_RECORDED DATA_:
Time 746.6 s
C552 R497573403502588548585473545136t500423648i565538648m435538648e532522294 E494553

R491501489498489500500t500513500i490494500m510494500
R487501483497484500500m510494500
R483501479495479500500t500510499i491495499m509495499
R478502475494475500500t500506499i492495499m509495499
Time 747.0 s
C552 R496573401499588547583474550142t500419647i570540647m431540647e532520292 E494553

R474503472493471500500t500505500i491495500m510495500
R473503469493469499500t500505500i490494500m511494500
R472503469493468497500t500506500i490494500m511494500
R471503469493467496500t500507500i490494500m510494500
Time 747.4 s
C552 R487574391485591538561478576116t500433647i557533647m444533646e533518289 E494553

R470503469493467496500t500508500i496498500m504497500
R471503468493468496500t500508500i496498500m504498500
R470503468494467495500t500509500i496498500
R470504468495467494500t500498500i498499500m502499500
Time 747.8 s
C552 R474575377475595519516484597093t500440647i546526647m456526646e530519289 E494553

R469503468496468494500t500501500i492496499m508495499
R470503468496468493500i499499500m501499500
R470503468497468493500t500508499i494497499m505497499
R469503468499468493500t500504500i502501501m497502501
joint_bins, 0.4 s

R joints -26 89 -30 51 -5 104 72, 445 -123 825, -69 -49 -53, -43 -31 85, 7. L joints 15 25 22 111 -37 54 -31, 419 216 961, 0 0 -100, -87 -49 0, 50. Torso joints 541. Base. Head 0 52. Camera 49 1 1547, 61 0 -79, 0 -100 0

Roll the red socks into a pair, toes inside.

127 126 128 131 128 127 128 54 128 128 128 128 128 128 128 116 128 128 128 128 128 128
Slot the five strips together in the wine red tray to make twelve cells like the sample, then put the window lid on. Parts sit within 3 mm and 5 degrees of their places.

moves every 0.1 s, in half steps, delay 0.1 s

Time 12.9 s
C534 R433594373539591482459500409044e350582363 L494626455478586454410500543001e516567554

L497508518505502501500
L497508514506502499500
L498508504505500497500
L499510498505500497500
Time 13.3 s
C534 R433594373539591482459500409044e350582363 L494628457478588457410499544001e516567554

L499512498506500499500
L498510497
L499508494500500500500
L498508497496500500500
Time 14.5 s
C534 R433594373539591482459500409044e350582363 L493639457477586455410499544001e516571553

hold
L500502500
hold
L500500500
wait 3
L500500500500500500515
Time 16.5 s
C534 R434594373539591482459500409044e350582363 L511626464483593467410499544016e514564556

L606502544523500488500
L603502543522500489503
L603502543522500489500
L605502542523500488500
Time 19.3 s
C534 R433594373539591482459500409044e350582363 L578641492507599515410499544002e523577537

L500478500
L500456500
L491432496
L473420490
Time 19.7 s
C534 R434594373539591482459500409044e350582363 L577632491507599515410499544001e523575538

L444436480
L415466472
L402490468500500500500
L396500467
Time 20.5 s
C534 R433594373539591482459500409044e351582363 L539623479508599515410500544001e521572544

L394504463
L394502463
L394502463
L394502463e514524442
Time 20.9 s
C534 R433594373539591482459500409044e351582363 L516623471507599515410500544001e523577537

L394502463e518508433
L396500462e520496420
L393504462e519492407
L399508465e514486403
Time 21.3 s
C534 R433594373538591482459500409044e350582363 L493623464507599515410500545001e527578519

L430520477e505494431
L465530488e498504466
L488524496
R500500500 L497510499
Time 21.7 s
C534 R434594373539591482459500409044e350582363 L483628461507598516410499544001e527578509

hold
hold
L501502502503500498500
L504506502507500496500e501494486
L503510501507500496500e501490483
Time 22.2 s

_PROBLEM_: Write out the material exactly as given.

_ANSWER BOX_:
Time 746.6 s
C552 R497573403502588548585473545136t500423648i565538648m435538648e532522294 E494553

R491501489498489500500t500513500i490494500m510494500
R487501483497484500500m510494500
R483501479495479500500t500510499i491495499m509495499
R478502475494475500500t500506499i492495499m509495499
Time 747.0 s
C552 R496573401499588547583474550142t500419647i570540647m431540647e532520292 E494553

R474503472493471500500t500505500i491495500m510495500
R473503469493469499500t500505500i490494500m511494500
R472503469493468497500t500506500i490494500m511494500
R471503469493467496500t500507500i490494500m510494500
Time 747.4 s
C552 R487574391485591538561478576116t500433647i557533647m444533646e533518289 E494553

R470503469493467496500t500508500i496498500m504497500
R471503468493468496500t500508500i496498500m504498500
R470503468494467495500t500509500i496498500
R470504468495467494500t500498500i498499500m502499500
Time 747.8 s
C552 R474575377475595519516484597093t500440647i546526647m456526646e530519289 E494553

R469503468496468494500t500501500i492496499m508495499
R470503468496468493500i499499500m501499500
R470503468497468493500t500508499i494497499m505497499
R469503468499468493500t500504500i502501501m497502501
joint_bins, 0.4 s

R joints -26 89 -30 51 -5 104 72, 445 -123 825, -69 -49 -53, -43 -31 85, 7. L joints 15 25 22 111 -37 54 -31, 419 216 961, 0 0 -100, -87 -49 0, 50. Torso joints 541. Base. Head 0 52. Camera 49 1 1547, 61 0 -79, 0 -100 0

Roll the red socks into a pair, toes inside.

127 126 128 131 128 127 128 54 128 128 128 128 128 128 128 116 128 128 128 128 128 128
Slot the five strips together in the wine red tray to make twelve cells like the sample, then put the window lid on. Parts sit within 3 mm and 5 degrees of their places.

moves every 0.1 s, in half steps, delay 0.1 s

Time 12.9 s
C534 R433594373539591482459500409044e350582363 L494626455478586454410500543001e516567554

L497508518505502501500
L497508514506502499500
L498508504505500497500
L499510498505500497500
Time 13.3 s
C534 R433594373539591482459500409044e350582363 L494628457478588457410499544001e516567554

L499512498506500499500
L498510497
L499508494500500500500
L498508497496500500500
Time 14.5 s
C534 R433594373539591482459500409044e350582363 L493639457477586455410499544001e516571553

hold
L500502500
hold
L500500500
wait 3
L500500500500500500515
Time 16.5 s
C534 R434594373539591482459500409044e350582363 L511626464483593467410499544016e514564556

L606502544523500488500
L603502543522500489503
L603502543522500489500
L605502542523500488500
Time 19.3 s
C534 R433594373539591482459500409044e350582363 L578641492507599515410499544002e523577537

L500478500
L500456500
L491432496
L473420490
Time 19.7 s
C534 R434594373539591482459500409044e350582363 L577632491507599515410499544001e523575538

L444436480
L415466472
L402490468500500500500
L396500467
Time 20.5 s
C534 R433594373539591482459500409044e351582363 L539623479508599515410500544001e521572544

L394504463
L394502463
L394502463
L394502463e514524442
Time 20.9 s
C534 R433594373539591482459500409044e351582363 L516623471507599515410500544001e523577537

L394502463e518508433
L396500462e520496420
L393504462e519492407
L399508465e514486403
Time 21.3 s
C534 R433594373538591482459500409044e350582363 L493623464507599515410500545001e527578519

L430520477e505494431
L465530488e498504466
L488524496
R500500500 L497510499
Time 21.7 s
C534 R434594373539591482459500409044e350582363 L483628461507598516410499544001e527578509

hold
hold
L501502502503500498500
L504506502507500496500e501494486
L503510501507500496500e501490483
Time 22.2 s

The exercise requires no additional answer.